By the summer of 1915 Jesse’s brothers, Leonard and Frank were serving with The Buffs (East Kent Regiment) and Sydney with the Army Service Corps (Motor Transport Department.) Leonard was recovering from a leg wound sustained at Ypres and Frank had recently been ill with spotted fever that he had contracted in the trenches. It probably won’t ever be known why Jesse re-enlisted; however, it does seem likely that he would have been under some pressure from his father and siblings to do so.
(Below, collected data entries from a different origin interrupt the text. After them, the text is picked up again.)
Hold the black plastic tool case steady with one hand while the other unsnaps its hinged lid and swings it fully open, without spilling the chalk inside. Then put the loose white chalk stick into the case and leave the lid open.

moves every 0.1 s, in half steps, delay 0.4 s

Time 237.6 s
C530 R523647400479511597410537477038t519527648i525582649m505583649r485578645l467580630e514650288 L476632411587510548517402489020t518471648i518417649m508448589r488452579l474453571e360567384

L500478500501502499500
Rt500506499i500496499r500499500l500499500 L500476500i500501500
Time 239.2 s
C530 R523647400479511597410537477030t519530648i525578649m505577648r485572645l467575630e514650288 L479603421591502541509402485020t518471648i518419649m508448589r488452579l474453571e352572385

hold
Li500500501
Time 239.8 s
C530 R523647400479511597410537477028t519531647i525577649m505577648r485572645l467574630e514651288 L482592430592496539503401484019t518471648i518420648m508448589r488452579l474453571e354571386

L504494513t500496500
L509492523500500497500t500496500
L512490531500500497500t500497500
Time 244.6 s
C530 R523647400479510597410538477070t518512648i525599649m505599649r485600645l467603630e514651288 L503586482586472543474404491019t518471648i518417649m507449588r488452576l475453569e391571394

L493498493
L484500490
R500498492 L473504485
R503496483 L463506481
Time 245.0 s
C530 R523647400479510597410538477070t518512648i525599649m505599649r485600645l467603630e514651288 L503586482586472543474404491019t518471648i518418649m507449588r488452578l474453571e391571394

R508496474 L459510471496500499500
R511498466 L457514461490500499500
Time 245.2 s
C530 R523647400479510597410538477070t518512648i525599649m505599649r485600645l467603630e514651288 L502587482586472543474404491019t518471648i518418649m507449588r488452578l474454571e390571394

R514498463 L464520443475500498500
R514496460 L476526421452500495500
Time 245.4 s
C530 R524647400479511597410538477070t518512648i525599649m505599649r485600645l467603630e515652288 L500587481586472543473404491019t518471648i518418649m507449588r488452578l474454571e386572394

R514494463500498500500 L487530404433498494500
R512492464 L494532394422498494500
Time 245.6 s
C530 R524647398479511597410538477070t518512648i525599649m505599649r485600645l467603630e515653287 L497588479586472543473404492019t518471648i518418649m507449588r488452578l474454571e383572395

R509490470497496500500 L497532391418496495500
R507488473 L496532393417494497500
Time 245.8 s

Based on his service number Jesse probably visited the recruiting office in Maidstone during September 1915, where he joined the Royal Field Artillery. Regrettably, his service papers have not survived, but we do know that he was sent to France later that year on 15 November. Without any documentation from this period it is impossible to say where, and with whom Jesse served, however, in 1917, he was part of the 29th Battery, 42nd Brigade RFA. Based on the possibility he had joined this particular unit when he arrived on the Western Front, he may have been present at some, or all of the following battles:

1916: Actions of the Bluff (14-15 February) Actions of the St. Eloi Craters (27 March-16 April), The Somme: Battle of Albert (1-13 July, including the capture of Montauban, Mametz, Fricourt, Contalmaison and La Boisselle), Battle of Bazentin (14-17 July, including the capture of Longueval, Trones Wood and Ovillers), Battle of Delville Wood (15 July-3 September), Battle of the Ancre (13-18 November, including the capture of Beaumont Hamel.)

1917: First Battle of the Scarpe (9-14 April, including the capture Monchy le Preux and the Wancourt Ridge), Second Battle of the Scarpe (23-24 April, including the capture of Guémappe and Gavrelle), Battle of Arleux (28-29 April), Third Battle of the Scarpe (3-4 May, including the capture of Fresnoy), Capture of Roeux (13-14 May), Battle of the Menin Road (20-25 September)

Between 26 September and 3 October 1917 the 3rd Division, of which the 29th Battery formed part, was involved in the Battle of Polygon Wood, the fourth phase in a series of battles that were collectively known as Third Battle of Ypres (or Passchendaele.) It was during this battle that Jesse was wounded and later died in hospital of his injuries on 9 October. This may have been in Le Tréport, which was a vital hospital centre along the coast from Dieppe.

Jesse is buried in Mont Huon Cemetery in Le Tréport, and his parents were eventually sent his medals.